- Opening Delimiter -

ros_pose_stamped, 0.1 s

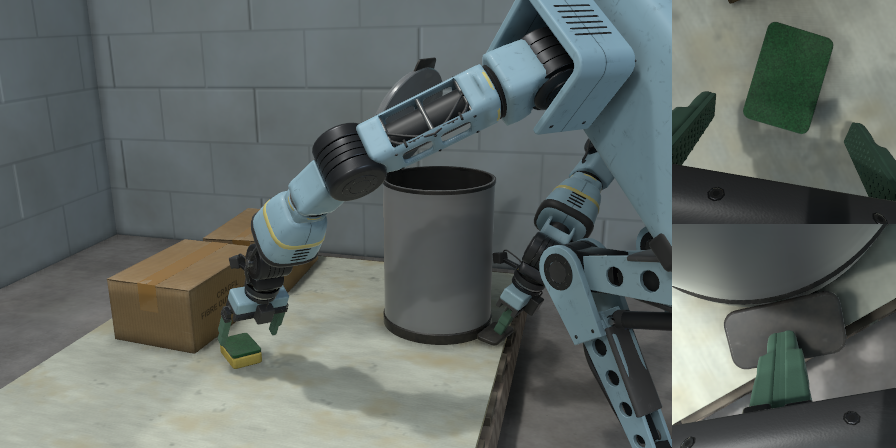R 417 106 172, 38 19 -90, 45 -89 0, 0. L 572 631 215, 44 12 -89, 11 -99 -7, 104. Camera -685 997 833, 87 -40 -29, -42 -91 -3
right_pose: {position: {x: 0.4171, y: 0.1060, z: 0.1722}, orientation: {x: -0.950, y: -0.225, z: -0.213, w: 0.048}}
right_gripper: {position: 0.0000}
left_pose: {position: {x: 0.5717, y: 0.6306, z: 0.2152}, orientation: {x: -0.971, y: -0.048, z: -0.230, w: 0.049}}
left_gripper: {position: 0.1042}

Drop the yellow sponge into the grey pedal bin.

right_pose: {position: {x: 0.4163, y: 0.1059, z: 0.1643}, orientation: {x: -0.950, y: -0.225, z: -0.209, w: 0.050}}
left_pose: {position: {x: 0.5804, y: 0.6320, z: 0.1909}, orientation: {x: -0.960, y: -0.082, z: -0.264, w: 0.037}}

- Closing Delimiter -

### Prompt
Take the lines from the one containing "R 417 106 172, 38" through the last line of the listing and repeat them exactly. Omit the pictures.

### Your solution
R 417 106 172, 38 19 -90, 45 -89 0, 0. L 572 631 215, 44 12 -89, 11 -99 -7, 104. Camera -685 997 833, 87 -40 -29, -42 -91 -3
right_pose: {position: {x: 0.4171, y: 0.1060, z: 0.1722}, orientation: {x: -0.950, y: -0.225, z: -0.213, w: 0.048}}
right_gripper: {position: 0.0000}
left_pose: {position: {x: 0.5717, y: 0.6306, z: 0.2152}, orientation: {x: -0.971, y: -0.048, z: -0.230, w: 0.049}}
left_gripper: {position: 0.1042}

Drop the yellow sponge into the grey pedal bin.

right_pose: {position: {x: 0.4163, y: 0.1059, z: 0.1643}, orientation: {x: -0.950, y: -0.225, z: -0.209, w: 0.050}}
left_pose: {position: {x: 0.5804, y: 0.6320, z: 0.1909}, orientation: {x: -0.960, y: -0.082, z: -0.264, w: 0.037}}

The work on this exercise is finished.